ENTERTAINMENT
14/12/2018 14:01 CET | Aktualisiert 14/12/2018 15:25 CET

Nach Royal-Streit: Deshalb ist Meghan "frustriert und gestresst"

Herzogin Meghan hat die Situation im Kensington Palace satt.

  • Herzogin Meghan steht derzeit unter hohem Druck: Angeblich gilt sie bei ihren Angestellten als Tyrannin und hat oft Streit mit Herzogin Kate.
  • Ein Royal-Insider erklärt, warum die Herzogin von Sussex die derzeitige Situation satt hat.
  • Im Video oben seht ihr ein weiteres Indiz für die schlechte Stimmung bei den Royals, denn eine weitere Angestellte von Meghan hat ihren Job gekündigt.

Die Gerüchteküche rund um den vermeintlichen Royal-Streit zwischen Herzogin Meghan und Herzogin Kate hört nicht auf zu brodeln. Immer wieder wurden Stimmen von Royal-Insidern und ehemaligen Mitarbeiten des Buckingham Palace laut, die vor allem Herzogin Meghan nicht gut dastehen lassen. 

Die Herzogin wird in den Medien als Tyrannin dargestellt, die immer ihre eigenen Vorstellungen durchbringen will und dabei sogar Angestellte und Herzogin Kate zum Weinen gebracht haben soll. 

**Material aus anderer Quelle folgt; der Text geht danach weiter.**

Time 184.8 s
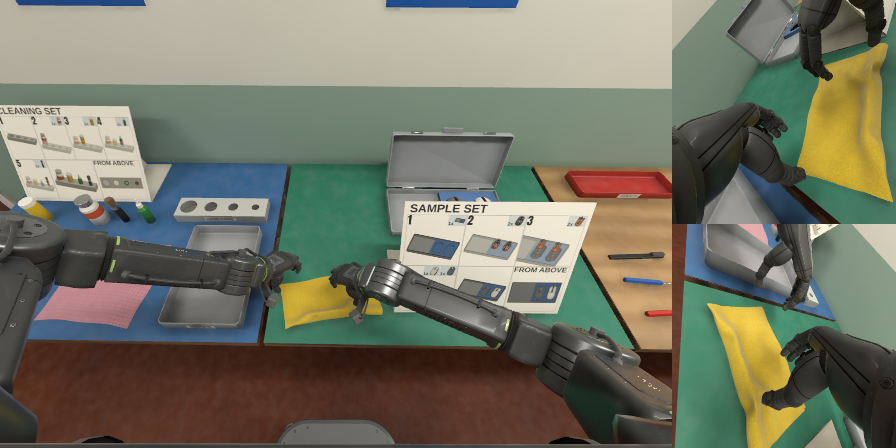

Seit Weihnachten im vergangenen Jahr soll es immer wieder zu Streitigkeiten zwischen den Ehefrauen von Prinz Harry und Prinz William gekommen sein. Auch die Beziehung der Brüder habe demnach darunter gelitten.

Um das Gerüchtewirrwarr in den Griff zu bekommen, hat sich vor Kurzem auch der Kensington Palace eingemischt und den beiden Herzoginnen geraten, zu allen Vorwürfen zu schweigen.

Herzogin Meghan hat die Situation im Kensington Palace satt

Nun haben Royal-Insider der US-amerikanischen Boulevard-Zeitung “US Weekly” erzählt, wie sich Herzogin Meghan seit dem Schweigeverbot angeblich fühlt. Mehrere britische Medien, unter anderem die “Daily Mail”, berichteten darüber.

So sagte einer Insider, dass die Herzogin es satt habe, nicht für sich selbst sprechen zu können.

Die schwangere Herzogin empfinde ihre derzeitige Situation als “frustrierend” und sei “gestresst”, “keine Stimme” zu haben. Sie habe es satt, nicht für sich sprechen zu dürfen. Sie empfinde das als “schwächendes Gefühl”.

Bevor Meghan Prinz Harry heiratete, war sie stark in sozialen Medien aktiv, hatte einen Blog und hielt mehrere Reden vor den Vereinten Nationen, um sich für Frauenrechte stark zu machen.

Von Royals wird aber erwartet, dass sie politisch neutral bleiben und darüber kein Wort verlieren. Daher musste Herzogin Meghan auch ihre Social-Media-Konten schließen.

Eine königliche Quelle erzählte der “US Weekly”:

“Sie war immer auf ihre eigene Stimme angewiesen, um sich für andere und für sich selbst einzusetzen. Sie war schon immer so unabhängig, ihr ganzes Leben lang, und das ist ihr alles genommen worden.”